Seeking:  The seeker is generally born, within our direct experience, as an acknowledgement that something may be missing from our lives.  The seeker can also ‘explode onto the scene’ as the result of a traumatic experience, or a particularly difficult set of circumstances.  For some, the seeker is just a natural unfolding that comes without any coaxing at all.  What produces the seeker is generally of less importance than the simple fact that the seeking quality has emerged within our experience.  As this seeking quality arises, we somehow find ourselves compelled to question the inner workings of our own minds, and to find answers that resolve the incongruities of our apparent existence.  We may develop an insatiable appetite for knowledge about religion, spirituality, psychology, science, and more.  We may dedicate a large part of our lives to the activities of seeking, such as prayer and meditation, participation in spiritual communities, listening to teachers, going through various forms of psychotherapy, and engaging in a myriad of other such explorative methods.  Some of us may even go so far as to travel to distant lands, or disappear into cloistered spiritual communities where everything is a reflection of our spiritual intent.  There is really no wrong way to engage in the activity of seeking – the seeking itself draws us in whatever direction we need to go.  It is enough that we are seeking.  What really matters is the degree of sincerity and earnestness with which we approach our seeking activities; the degree of self-honesty that we are willing to apply to our seeking process.  If our desire is pure, and we are willing to do the work required of us, then we greatly increase the chances that we will experience that which is sought – the experience of ‘awakening’


Awakening:  When we begin to talk about the true nature of an authentic ‘spiritual awakening’, we may be tempted to believe that this terms has a particular meaning associated with it.  Because we already have a preconceived notion, we may prefer to seek out descriptions that are consistent with these notions rather than opening ourselves up to the possibility that it may not ‘mean’ what we think it does.  In fact, one of the most challenging aspects of talking about spiritual awakening is the mind’s tendency to insert itself into the dialogue and begin describing what it wants the awakening to be.  For many of us, we are fixated on the end result of the awakening process – not on what it actually takes to arrive at it.  We want the peace that is promised, the freedom from suffering, the bliss of being; but we want it in pill form so that it’s easy to swallow and offers immediate benefits.  None of these preconceptions actually have anything at all to do with awakening though.  Awakening is something else entirely.  This gentle warning is offered to the seeking mind so that it is prepared to engage in an honest discussion about what an awakening really is.  The experience of awakening can be a gradual one, or it can come on all at once, but its quintessential hallmarks are largely consistent across the stories of all those who have been invited into it.  They are common enough, at least, to warrant mention.  These include the direct comprehension of emptiness and wholeness; not as mind-made conceptualizations, but as an intimate and immediate realization of ourselves as unconditioned awareness.  This realization is not the end of the journey however, it is the beginning of a new one – a deepening into the understanding of who and what we truly are.

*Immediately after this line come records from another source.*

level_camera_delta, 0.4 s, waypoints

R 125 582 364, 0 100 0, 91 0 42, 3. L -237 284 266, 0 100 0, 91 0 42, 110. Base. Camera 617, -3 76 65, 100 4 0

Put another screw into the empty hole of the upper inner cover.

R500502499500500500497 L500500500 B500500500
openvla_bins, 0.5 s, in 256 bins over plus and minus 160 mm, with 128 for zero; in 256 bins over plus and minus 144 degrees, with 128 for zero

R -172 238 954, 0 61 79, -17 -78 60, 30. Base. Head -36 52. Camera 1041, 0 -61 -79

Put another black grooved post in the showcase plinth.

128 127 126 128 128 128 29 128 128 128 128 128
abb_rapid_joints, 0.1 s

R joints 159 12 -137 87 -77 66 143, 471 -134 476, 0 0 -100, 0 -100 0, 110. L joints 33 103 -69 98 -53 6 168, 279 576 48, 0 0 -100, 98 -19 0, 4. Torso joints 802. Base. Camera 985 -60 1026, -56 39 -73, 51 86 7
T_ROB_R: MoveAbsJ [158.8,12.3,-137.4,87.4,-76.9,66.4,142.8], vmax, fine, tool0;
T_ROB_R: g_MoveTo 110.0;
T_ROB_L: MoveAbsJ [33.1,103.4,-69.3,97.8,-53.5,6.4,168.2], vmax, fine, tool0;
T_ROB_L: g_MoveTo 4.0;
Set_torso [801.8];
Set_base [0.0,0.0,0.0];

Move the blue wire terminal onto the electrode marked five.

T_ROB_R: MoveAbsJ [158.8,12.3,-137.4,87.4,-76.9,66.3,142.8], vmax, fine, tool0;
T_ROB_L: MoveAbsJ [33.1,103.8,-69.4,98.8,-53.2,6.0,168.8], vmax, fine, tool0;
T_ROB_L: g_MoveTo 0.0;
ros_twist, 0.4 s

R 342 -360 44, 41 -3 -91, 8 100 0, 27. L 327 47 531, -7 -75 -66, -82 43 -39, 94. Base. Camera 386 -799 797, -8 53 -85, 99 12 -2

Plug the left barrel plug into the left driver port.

Deepening:  Once we have crested the shores of awakening, and glimpsed the fundamental truth of our essential nature, we are properly positioned to engage our seeking activities from an entirely different vantage point.  It is the awakening process itself that demands deepening.  As we awaken, we begin to recognize that, although we are none other than awareness, our conditioned minds still have a tremendous hold over our experience of life.  This conditioned mind is very much akin to an old-style record, with many deep groves in it.  If we are to arrive at a culminating point in our experience of awakening, then we must take the time to polish the record until all of the grooves have disappeared.  For many, the deepening process is actually the most difficult and challenging stage of awakening.  It can even include a more pronounced sense of suffering than before our experience of awakening.  During this stage, we are forced to feel everything, investigate everything, and allow everything.  The weight of watching our inner and outer worlds crumble can be devastating to the egoic mind, and is absolutely inescapable.  We are often drawn into a dance of fear and surrender that requires us to abandon every aspect of our old conceptual world and learn how to become comfortable with a new life of complete uncertainty.  Meanwhile we are also called to experience ourselves with such love and compassion that we fall inward towards its invisible center of gravity.  As we empty ourselves of ourselves, this love pours in from every direction, completely consuming our old identity and restoring our inherent innocence, wonder, and joy.  Eventually something begins to dawn within our direct experience – a sense of wholeness, fullness, and completeness that gives way to the quality of ceasing.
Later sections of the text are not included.